Picture Graphs Formula
Picture graphs are a way of displaying data using pictures or icons, where each picture represents one unit (or a set number of units), and the total for.
The Formula
When to use: Imagine voting for your favorite fruit by placing a sticker in a column. When you're done, the column with the most stickers is the winner—you can see the answer at a glance.
Quick Example
Notation
What This Formula Means
A way of displaying data using pictures or icons, where each picture represents one unit (or a set number of units), and the total for each category is found by counting or multiplying the number of pictures by the scale value.
Imagine voting for your favorite fruit by placing a sticker in a column. When you're done, the column with the most stickers is the winner—you can see the answer at a glance.
Formal View
Worked Examples
Example 1
easyAnswer
First step
Full solution
- 2 Find the difference: .
- 3 There are 2 more dogs than cats.
Example 2
mediumExample 3
easyCommon Mistakes
- Ignoring the key and counting icons as 1 - multiply the picture count by the key's value per icon.
- Missing half icons - a half icon counts as half the key value (e.g., half of 2 is 1).

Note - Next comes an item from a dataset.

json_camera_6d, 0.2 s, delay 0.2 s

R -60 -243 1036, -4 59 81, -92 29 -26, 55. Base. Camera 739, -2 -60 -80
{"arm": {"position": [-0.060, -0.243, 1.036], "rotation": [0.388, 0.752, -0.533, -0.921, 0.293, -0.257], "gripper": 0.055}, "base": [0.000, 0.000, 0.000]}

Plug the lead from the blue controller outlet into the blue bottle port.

- Comparing categories without applying the key to each - apply the scale to every row before comparing.
Why This Formula Matters
It introduces the idea that one symbol can stand for many — the scale/key — which is the same scaling logic as bar-graph axes and, later, map scales and units. Students who ignore the key and count icons as one each read every scaled graph wrong. Recognizing it by "Are categories shown as icons with a key telling each icon's value?" — rather than by familiar numbers — is what lets a student tell it apart from bar graphs and tally charts and counting (icons as 1) in a mixed problem set.
Frequently Asked Questions
What is the Picture Graphs formula?
A way of displaying data using pictures or icons, where each picture represents one unit (or a set number of units), and the total for each category is found by counting or multiplying the number of pictures by the scale value.

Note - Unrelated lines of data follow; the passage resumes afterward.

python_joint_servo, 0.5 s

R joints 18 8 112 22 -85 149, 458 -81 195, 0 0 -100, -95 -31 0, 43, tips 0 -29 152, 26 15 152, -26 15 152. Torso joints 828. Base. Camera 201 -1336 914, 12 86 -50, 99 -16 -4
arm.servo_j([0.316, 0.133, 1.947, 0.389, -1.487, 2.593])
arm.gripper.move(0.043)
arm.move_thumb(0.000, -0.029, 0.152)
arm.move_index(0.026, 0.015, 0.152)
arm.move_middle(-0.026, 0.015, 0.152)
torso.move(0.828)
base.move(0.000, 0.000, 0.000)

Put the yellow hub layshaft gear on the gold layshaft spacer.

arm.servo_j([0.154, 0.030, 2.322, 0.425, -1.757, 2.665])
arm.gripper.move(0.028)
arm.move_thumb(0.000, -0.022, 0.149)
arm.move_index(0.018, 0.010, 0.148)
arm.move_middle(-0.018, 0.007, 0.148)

How do you use the Picture Graphs formula?
Imagine voting for your favorite fruit by placing a sticker in a column. When you're done, the column with the most stickers is the winner—you can see the answer at a glance.
What do the symbols mean in the Picture Graphs formula?
A key (or legend) shows what each picture represents, e.g., ' = 2 votes' means each star icon stands for 2 units
Why is the Picture Graphs formula important in Math?
It introduces the idea that one symbol can stand for many — the scale/key — which is the same scaling logic as bar-graph axes and, later, map scales and units. Students who ignore the key and count icons as one each read every scaled graph wrong. Recognizing it by "Are categories shown as icons with a key telling each icon's value?" — rather than by familiar numbers — is what lets a student tell it apart from bar graphs and tally charts and counting (icons as 1) in a mixed problem set.
What do students get wrong about Picture Graphs?
The procedure for picture graphs is the easy part; the trap is ignoring the key and counting icons as 1. Asking "Are categories shown as icons with a key telling each icon's value?" first is what keeps a correct-looking calculation from being attached to the wrong concept.
What should I learn before the Picture Graphs formula?
Before studying the Picture Graphs formula, you should understand: counting.